Increasingly the internet-based media communities such as YouTube is shaping the media at large. With many of the topics in Greg Rutter's Definitive List of 99 Things You Should Already Have Experienced on the Internet having appeared within the content of newsbroadcasts, late night talk shows and in print media. It may seem somewhat antithetical to propose a difinitive list for internet experiences, but as you read through Greg's list, it becomes clear that that cyber pop-culture though egalitarian in formulation does lend itself to hierarchies of importance/significance.

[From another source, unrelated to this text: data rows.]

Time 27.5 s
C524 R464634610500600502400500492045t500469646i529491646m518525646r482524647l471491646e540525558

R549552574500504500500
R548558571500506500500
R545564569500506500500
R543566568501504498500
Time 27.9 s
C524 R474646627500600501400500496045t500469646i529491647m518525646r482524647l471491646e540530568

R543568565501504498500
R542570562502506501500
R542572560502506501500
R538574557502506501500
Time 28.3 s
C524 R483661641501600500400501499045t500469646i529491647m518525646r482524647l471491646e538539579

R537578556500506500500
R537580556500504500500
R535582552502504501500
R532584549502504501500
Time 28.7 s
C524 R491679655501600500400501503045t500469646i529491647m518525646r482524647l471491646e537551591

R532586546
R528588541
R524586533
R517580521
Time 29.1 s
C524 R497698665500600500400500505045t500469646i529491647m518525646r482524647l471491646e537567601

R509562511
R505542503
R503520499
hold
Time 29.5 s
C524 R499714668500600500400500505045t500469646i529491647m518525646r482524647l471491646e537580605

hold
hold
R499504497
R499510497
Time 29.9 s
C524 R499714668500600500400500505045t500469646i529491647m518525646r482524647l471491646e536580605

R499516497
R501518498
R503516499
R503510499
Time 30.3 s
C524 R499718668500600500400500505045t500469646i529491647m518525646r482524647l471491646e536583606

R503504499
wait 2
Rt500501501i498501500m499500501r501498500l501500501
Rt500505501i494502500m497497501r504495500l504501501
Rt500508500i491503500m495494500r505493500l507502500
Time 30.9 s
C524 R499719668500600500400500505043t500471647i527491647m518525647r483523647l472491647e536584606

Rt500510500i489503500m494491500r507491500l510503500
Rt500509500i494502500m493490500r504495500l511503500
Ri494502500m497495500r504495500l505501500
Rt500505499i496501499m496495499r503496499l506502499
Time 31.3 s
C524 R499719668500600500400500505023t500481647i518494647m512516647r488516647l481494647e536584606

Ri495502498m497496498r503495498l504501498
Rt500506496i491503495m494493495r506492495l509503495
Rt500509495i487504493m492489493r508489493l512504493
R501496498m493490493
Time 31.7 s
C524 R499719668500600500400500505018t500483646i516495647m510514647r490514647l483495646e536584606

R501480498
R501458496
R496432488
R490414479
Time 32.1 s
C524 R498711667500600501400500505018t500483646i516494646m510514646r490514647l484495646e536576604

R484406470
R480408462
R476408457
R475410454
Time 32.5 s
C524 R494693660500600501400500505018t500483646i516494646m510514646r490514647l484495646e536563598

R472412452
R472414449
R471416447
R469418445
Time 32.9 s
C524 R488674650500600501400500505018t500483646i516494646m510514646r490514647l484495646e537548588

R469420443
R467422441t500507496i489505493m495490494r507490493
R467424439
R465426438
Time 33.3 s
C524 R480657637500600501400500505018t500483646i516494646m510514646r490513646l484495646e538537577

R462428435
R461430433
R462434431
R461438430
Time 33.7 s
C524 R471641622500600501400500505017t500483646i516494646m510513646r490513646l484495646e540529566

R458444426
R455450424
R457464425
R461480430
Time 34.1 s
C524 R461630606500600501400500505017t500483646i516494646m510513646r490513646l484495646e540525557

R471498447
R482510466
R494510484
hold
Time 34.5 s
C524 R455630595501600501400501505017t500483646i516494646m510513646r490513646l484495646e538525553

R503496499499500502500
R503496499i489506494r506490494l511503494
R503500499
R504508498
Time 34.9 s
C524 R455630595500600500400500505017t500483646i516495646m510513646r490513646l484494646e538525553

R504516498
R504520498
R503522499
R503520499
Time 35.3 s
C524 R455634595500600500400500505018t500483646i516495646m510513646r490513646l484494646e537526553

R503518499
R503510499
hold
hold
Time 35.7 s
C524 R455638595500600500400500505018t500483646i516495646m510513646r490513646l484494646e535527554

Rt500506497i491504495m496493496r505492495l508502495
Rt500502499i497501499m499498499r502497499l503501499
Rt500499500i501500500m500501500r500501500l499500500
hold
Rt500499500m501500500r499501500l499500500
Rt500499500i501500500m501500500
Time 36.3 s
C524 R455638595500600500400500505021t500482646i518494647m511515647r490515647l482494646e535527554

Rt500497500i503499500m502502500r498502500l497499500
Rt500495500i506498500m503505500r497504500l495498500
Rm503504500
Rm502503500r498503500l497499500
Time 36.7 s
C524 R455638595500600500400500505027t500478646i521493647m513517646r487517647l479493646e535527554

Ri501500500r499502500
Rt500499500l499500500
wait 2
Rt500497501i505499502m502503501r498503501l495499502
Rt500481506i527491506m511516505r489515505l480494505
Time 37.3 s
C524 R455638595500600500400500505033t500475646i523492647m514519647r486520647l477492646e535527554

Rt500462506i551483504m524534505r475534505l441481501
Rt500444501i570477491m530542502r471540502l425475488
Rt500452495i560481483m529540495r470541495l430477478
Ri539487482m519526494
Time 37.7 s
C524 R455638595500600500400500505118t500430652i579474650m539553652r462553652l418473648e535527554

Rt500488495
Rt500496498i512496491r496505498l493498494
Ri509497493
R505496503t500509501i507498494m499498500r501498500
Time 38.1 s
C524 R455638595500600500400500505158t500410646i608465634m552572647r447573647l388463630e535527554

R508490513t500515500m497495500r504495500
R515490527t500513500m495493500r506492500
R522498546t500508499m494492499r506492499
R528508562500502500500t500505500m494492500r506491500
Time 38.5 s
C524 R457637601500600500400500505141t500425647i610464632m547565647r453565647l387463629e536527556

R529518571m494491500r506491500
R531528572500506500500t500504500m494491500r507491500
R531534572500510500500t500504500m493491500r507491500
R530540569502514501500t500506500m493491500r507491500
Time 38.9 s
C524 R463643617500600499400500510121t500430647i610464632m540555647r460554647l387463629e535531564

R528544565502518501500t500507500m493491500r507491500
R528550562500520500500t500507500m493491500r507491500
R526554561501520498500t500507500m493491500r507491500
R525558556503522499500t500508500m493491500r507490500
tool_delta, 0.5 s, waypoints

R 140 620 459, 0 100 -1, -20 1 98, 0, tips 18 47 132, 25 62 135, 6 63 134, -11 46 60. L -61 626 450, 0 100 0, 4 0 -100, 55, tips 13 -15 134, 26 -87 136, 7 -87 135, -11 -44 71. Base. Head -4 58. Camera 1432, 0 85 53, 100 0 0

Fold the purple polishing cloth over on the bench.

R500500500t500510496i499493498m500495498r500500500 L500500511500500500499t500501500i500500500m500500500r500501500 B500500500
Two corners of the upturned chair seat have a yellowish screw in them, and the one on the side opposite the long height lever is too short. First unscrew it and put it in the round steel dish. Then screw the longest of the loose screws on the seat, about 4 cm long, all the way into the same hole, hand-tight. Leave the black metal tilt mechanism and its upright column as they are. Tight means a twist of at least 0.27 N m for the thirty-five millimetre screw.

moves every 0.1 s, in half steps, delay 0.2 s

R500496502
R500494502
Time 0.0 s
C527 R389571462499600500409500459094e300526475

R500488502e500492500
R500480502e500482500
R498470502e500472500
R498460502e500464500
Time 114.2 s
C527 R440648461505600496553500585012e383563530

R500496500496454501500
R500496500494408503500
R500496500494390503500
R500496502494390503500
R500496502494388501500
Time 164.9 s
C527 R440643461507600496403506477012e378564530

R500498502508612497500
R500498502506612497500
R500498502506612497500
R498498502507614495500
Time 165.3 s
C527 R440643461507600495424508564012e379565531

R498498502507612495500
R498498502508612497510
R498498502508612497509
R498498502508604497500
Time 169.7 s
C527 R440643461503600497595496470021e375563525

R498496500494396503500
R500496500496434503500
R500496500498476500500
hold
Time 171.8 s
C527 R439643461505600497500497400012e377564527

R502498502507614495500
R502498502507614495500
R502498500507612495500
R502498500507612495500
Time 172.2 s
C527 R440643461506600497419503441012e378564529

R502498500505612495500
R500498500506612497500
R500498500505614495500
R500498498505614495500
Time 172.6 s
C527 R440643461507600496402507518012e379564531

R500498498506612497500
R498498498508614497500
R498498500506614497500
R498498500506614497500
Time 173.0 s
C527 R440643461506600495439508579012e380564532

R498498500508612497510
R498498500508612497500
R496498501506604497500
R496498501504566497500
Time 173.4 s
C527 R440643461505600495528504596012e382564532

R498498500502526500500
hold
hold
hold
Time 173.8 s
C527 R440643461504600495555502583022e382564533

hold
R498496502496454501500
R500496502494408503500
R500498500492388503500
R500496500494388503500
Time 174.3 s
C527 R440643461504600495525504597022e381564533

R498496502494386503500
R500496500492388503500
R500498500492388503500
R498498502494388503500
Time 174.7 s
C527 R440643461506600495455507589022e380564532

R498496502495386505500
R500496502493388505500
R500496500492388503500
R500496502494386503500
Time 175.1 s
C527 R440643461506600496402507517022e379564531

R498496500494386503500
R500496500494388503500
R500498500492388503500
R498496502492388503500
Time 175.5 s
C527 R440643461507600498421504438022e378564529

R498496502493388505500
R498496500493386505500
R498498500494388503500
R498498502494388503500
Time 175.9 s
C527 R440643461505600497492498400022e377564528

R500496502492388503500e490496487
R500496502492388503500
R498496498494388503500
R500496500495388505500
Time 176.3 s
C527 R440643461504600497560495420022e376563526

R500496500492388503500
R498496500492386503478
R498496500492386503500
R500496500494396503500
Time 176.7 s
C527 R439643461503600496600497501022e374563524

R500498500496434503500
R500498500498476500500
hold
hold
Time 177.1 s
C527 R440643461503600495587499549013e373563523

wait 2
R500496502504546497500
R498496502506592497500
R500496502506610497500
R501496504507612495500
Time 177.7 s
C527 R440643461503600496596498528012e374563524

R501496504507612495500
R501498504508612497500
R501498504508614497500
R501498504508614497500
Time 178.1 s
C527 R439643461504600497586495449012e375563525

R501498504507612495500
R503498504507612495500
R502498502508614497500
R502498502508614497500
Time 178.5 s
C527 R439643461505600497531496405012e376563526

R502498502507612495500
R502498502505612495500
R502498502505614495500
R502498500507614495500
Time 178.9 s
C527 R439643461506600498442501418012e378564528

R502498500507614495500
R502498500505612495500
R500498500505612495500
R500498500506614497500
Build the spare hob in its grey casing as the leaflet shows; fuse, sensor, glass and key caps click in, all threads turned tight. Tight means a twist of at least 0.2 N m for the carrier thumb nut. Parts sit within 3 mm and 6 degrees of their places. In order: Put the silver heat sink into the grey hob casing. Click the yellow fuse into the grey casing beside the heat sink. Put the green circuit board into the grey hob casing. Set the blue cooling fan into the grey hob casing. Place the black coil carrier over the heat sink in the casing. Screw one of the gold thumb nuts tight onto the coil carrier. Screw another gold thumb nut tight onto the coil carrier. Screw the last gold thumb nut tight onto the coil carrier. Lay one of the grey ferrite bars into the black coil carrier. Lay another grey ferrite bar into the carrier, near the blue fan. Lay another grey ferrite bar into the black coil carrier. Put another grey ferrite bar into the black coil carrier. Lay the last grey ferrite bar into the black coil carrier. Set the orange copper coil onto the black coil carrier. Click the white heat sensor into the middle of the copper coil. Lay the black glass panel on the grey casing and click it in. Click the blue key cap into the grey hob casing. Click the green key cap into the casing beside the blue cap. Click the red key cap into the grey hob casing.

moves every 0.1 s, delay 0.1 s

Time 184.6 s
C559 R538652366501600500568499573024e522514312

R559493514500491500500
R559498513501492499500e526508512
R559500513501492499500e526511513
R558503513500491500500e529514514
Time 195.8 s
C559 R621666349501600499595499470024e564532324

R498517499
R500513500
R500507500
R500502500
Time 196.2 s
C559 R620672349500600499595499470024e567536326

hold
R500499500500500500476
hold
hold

Are we departing from an the myth of an egalitarian information sharing commons? Perhaps such 'definitive lists' of popular internet culture are a symptom of the underlying structures which define access and order of internet content. Does the assigning of significance to internet media content raise the more pertinent issue of the linguistic relationship between signs and signifiers and the structure of knowledge and communication? Should we question not just the structures of our engagement with the internet but also the method of coding that strucutre? Might we call for a 'linguistic turn' in our understanding of internet code and information architecture in general? Or is it merely a utilitarian space for infotainment?